Published online before print March 3, 2005, doi: 10.1161/01.ATV.0000161275.82687.f6
© 2005 American Heart Association, Inc.
Atherosclerosis and Lipoproteins |
Matrix Metalloproteinase-9 Modulation by Resident Arterial Cells Is Responsible for Injury-Induced Accelerated Atherosclerotic Plaque Development in Apolipoprotein E–Deficient Mice
From the Departments of Surgery (E.T. Choi, E.T. Collins, L.A.M., M.G.U., H.U., J.E.L., K.P.B.) and Internal Medicine (M.F.K., D.R.A.), Washington University School of Medicine, St. Louis, Mo; and the Department of Medicine (W.C.P.), University of Washington, Seattle.
Correspondence to Eric T. Choi, MD, Section of Vascular Surgery 660 S Euclid Ave, Campus Box 8109 St.
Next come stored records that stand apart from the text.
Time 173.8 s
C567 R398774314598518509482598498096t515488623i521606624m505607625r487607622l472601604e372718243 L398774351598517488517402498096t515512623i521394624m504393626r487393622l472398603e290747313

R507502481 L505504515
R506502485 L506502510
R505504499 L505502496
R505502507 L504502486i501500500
Louis, MO 63110. E-mail choie{at}msnotes.wustl.edu
Objective— Although matrix metalloproteinase-9 (MMP-9) has been implicated in atherosclerotic plaque instability, the exact role it plays in the plaque development and progression remains largely unknown. We generated apolipoprotein E (apoE)–deficient (apoE–/–) MMP-9–deficient (MMP-9–/–) mice to determine the mechanisms and the main cell source of MMP-9 responsible for the plaque composition during accelerated atherosclerotic plaque formation.
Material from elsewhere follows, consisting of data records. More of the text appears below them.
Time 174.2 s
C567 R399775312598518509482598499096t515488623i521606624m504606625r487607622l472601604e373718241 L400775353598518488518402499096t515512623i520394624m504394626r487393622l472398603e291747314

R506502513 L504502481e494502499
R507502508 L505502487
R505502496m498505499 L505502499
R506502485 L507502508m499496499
Methods and Results— Three weeks after temporary carotid artery ligation revealed that while on a Western-type diet, apoE–/– MMP-9–/– mice had a significant reduction in intimal plaque length and volume compared with apoE–/– MMP-9+/+ mice. The reduction in plaque volume correlated with a significantly lower number of intraplaque cells of resident cells and bone marrow–derived cells. To determine the cellular origin of MMP-9 in plaque development, bone marrow transplantation after total-body irradiation was performed with apoE–/– MMP-9+/+ and apoE–/– MMP-9–/– mice, which showed that only MMP-9 derived from resident arterial cells is required for plaque development.
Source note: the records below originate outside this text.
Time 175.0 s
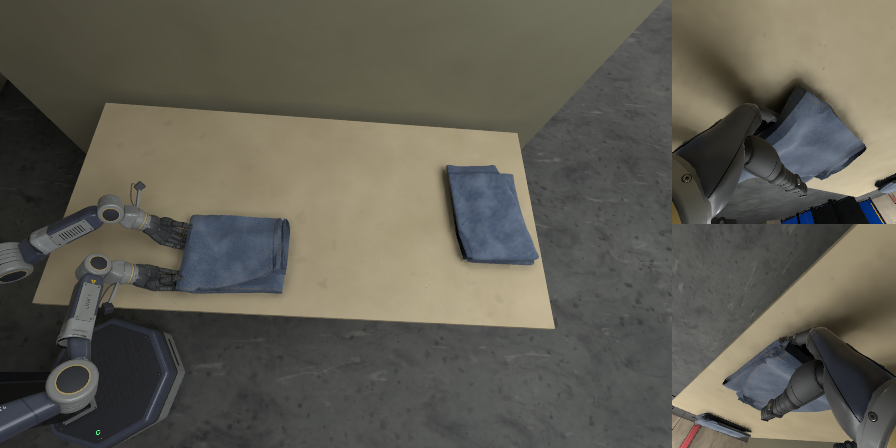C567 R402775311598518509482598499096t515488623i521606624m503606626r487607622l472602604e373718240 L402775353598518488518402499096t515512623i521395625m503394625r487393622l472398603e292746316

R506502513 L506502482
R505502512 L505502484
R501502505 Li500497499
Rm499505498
Conclusions— MMP-9 is derived from resident arterial cells and is required for early atherosclerotic plaque development and cellular accumulation in apoE–/– mice.
We studied the role of MMP-9 in rapid atherosclerotic plaque development in a mouse model. Compared with apoE–/– MMP-9+/+ mice, plaque volume and cellular accumulation were significantly reduced in apoE–/– MMP-9–/– mice. Furthermore, plaque burden is intimately linked to MMP-9 generated by resident arterial cells and not the bone marrow–derived cells.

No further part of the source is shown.